- The Washington Times - Sunday, July 22, 2001

Former Senate Sergeant at Arms James Ziglar is expected to win easy confirmation as head of the U.S. Immigration and Naturalization Service, despite concerns by some top INS officials and others that he lacks the experience to lead the troubled agency.
Mr. Ziglar won the hearty endorsement of Democrats and Republicans last week during his confirmation hearing before the Senate Judiciary Committee, and a vote by the full committee is expected soon. President Bush's nominee is certain to be confirmed by the full Senate.
"I know he'll do a great job. I know he'll undertake the assignment with great vigor," said Senate Minority Leader Trent Lott of Mississippi.
"All that needs to be said is 'Amen. Let's vote,'" said Senate Majority Leader Tom Daschle of South Dakota.
But some INS officials and immigration experts are concerned Mr. Ziglar knows little about pending immigration matters and lacks any significant experience in law enforcement to head the agency.
The officials said Mr. Ziglar, if confirmed, would need to spend several months learning about the complex immigration issues now pending before the INS and with other critical agency functions and problems before he would be able to fully assume the job as commissioner.
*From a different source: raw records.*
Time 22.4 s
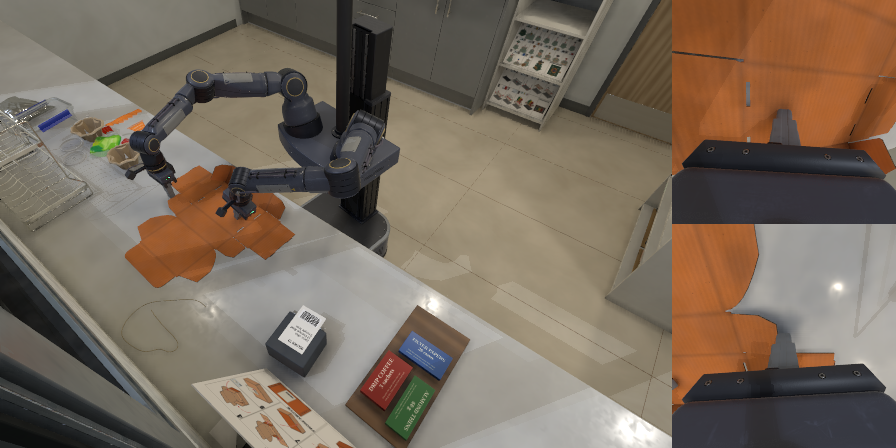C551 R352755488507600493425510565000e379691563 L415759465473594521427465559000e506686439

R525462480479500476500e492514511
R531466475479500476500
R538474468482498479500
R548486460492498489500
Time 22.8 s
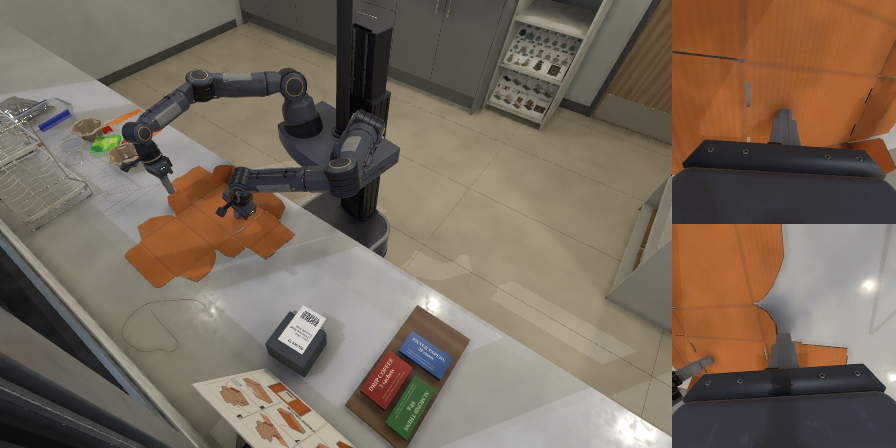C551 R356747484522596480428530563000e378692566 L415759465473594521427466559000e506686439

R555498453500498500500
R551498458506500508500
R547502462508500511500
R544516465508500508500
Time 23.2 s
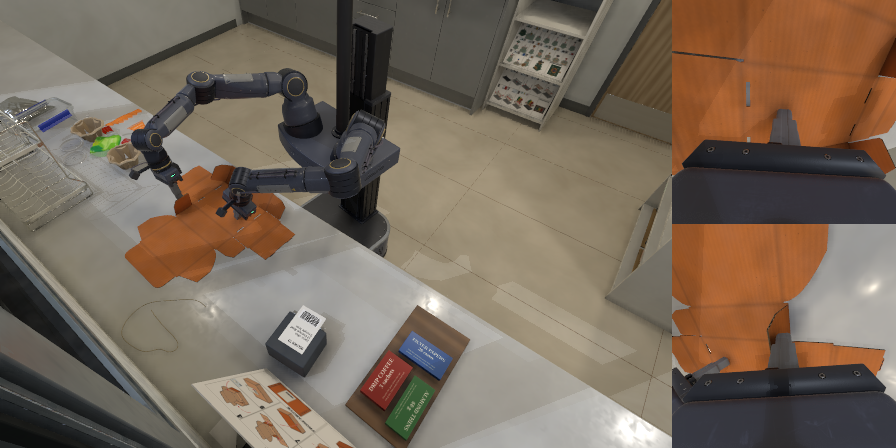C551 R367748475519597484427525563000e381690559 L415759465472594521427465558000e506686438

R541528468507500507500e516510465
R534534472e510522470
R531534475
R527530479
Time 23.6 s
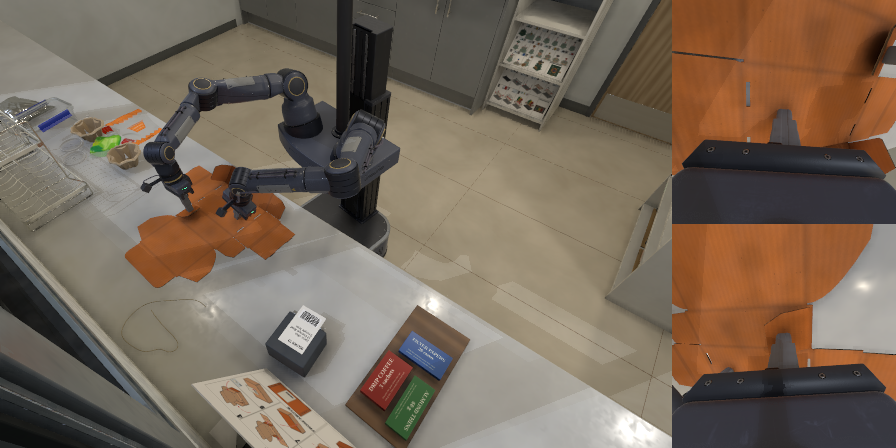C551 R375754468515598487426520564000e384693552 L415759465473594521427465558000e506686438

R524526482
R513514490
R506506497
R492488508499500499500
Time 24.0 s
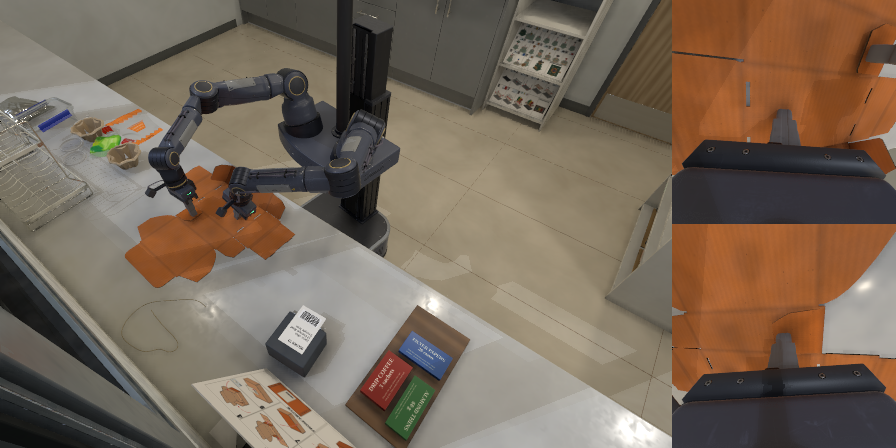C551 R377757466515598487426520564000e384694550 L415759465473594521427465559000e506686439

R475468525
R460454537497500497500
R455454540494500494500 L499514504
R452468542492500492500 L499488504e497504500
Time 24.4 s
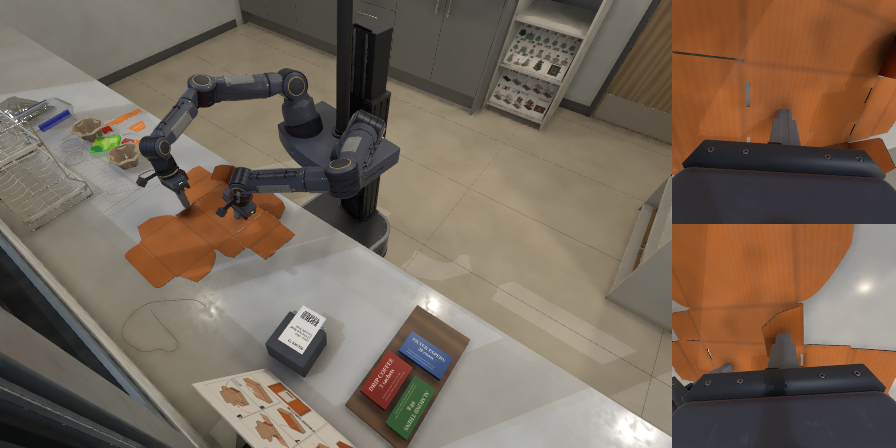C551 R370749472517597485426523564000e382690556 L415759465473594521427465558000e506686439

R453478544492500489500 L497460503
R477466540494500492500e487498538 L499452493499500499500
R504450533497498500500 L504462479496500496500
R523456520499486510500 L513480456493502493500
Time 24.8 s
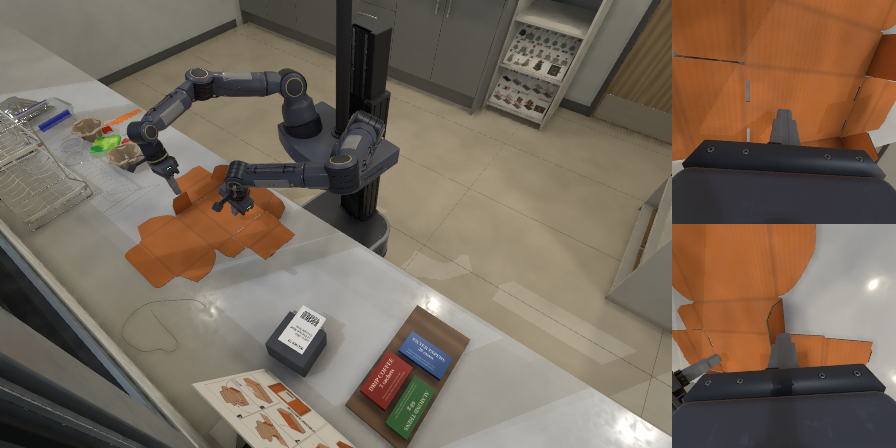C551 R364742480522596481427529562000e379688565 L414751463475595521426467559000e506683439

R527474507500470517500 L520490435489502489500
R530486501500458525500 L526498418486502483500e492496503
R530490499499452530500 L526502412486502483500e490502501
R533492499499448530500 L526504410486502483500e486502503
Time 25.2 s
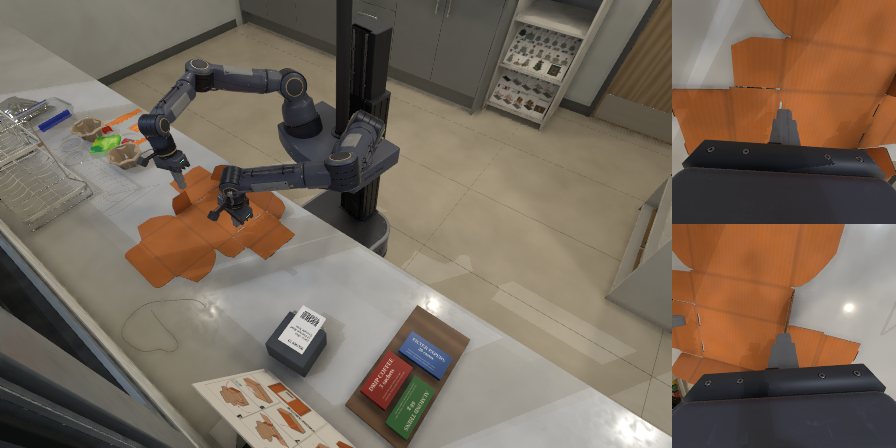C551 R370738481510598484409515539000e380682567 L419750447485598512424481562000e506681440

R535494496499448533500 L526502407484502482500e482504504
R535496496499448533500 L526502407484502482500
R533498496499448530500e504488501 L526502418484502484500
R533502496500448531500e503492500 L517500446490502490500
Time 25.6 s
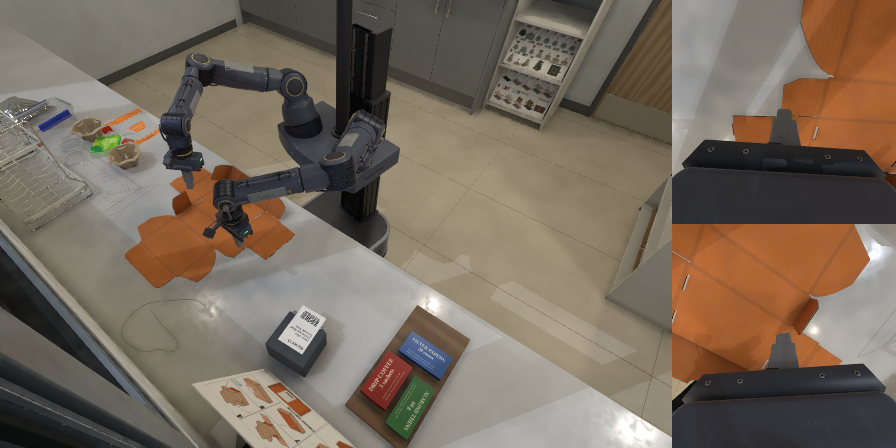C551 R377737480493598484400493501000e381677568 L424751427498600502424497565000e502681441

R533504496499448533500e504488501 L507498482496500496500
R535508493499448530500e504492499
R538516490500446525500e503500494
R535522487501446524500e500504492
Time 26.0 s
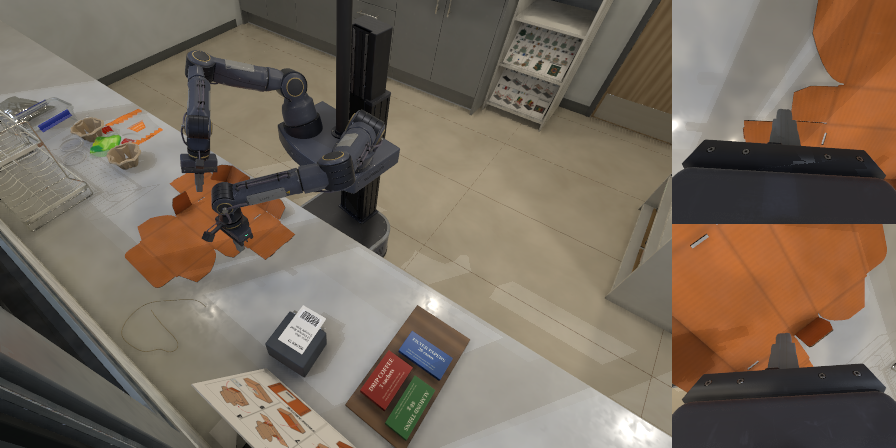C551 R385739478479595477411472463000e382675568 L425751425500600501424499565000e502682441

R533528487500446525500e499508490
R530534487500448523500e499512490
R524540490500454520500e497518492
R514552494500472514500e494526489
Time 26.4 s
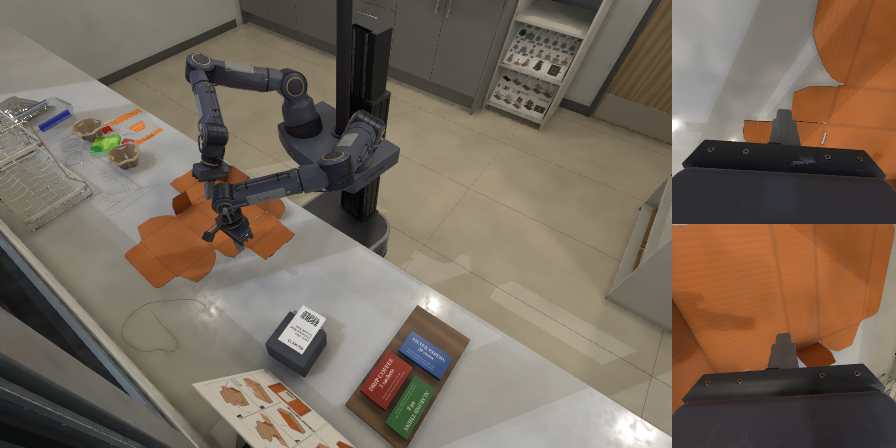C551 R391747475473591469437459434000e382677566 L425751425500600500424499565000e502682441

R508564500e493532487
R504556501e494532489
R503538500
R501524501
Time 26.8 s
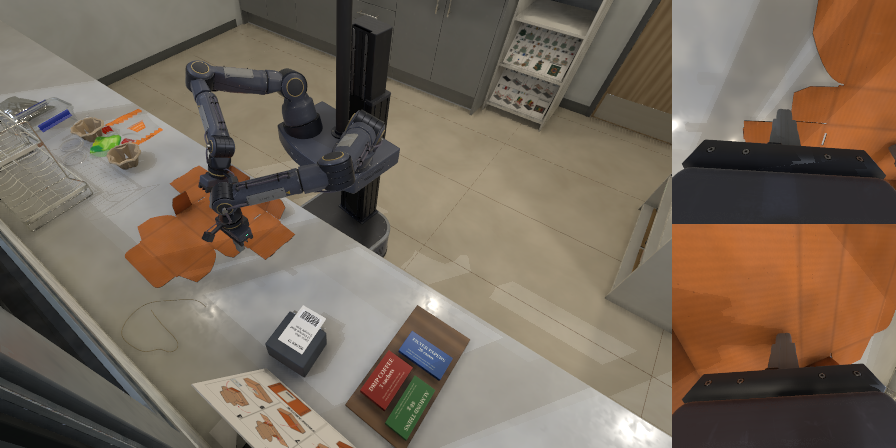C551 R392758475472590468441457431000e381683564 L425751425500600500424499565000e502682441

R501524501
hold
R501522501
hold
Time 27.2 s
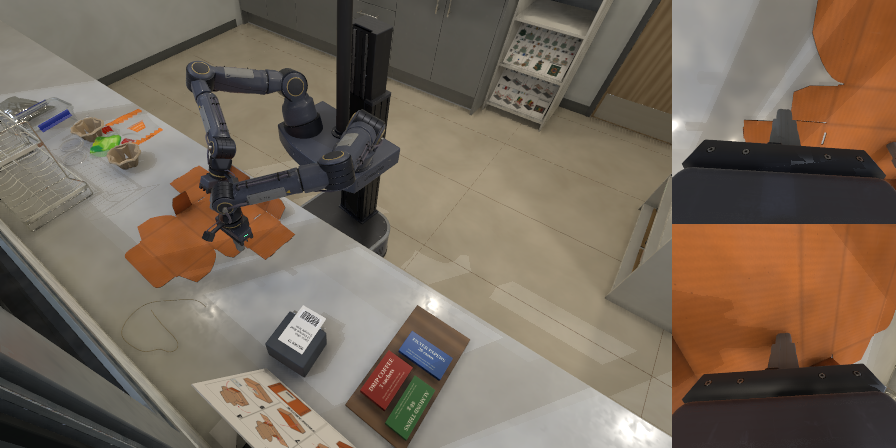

They said the orientation process would come when the Bush administration and Attorney General John Ashcroft are considering a proposal to split the INS into two separate agencies, one for law enforcement matters and the other for citizen services. Both would answer to a single policy official, presumably the commissioner.
One INS official noted that law enforcement was a "key component" of the INS mission, saying he was worried because of Mr. Ziglar's "lack of experience and dearth of exposure" to law enforcement efforts and demands.
Others are concerned the appointment of the former investment banker and lawyer is a sign that the Bush administration has not made the INS a top priority and that he was named to the post as a reward for the thousands of dollars he contributed to the Republican Party.
"It remains the hallmark of the low status of INS that politicians can continue to nominate people without experience to run this agency," said Dan Stein, executive director of the Federation for American Immigration Reform (FAIR).
"Congress would never confirm some[one] to run the Internal Revenue Service who lacked experience in the field," he said. "Does James Ziglar have the experience to handle immigration emergencies? I can't imagine how."
Mr. Ziglar, a longtime friend of Mr. Lott's who was hired as sergeant at arms in the Senate in 1998. He oversaw a staff of 750 and an annual budget of about $120 million. At INS, he will be charged with running an agency with 35,000 employees and a $5.5 billion budget.
According to Federal Election Commission records, Mr. Ziglar gave $25,000 to help cover the costs of Mr. Bush's inauguration. He also contributed more than $70,000 to the Republican National Committee and to various Republican organizations and candidates.
The agency Mr. Ziglar will head has long been the target of scrutiny by various agencies, including the General Accounting Office and the Justice Department's Office of Inspector General. It also has been the frequent focus of oversight hearings by Congress concerning its law enforcement efforts.
Last month, for example, the Justice Department found that the INS deported violent criminal aliens unescorted on commercial airliners, placing the traveling public at "potential risk." The aliens included those who had been convicted of major crimes.
In April, INS was criticized over its failure to account for more than 61,000 items worth $70 million including 539 weapons and 12,000 laptop, desktop and notebook computers, some of which could have contained sensitive information.
The Inspector General's Office, in a report that caught the attention of Congress, said INS officials had failed to "adequately safeguard property" and concluded that "without immediate corrective action, property will remain at substantial risk."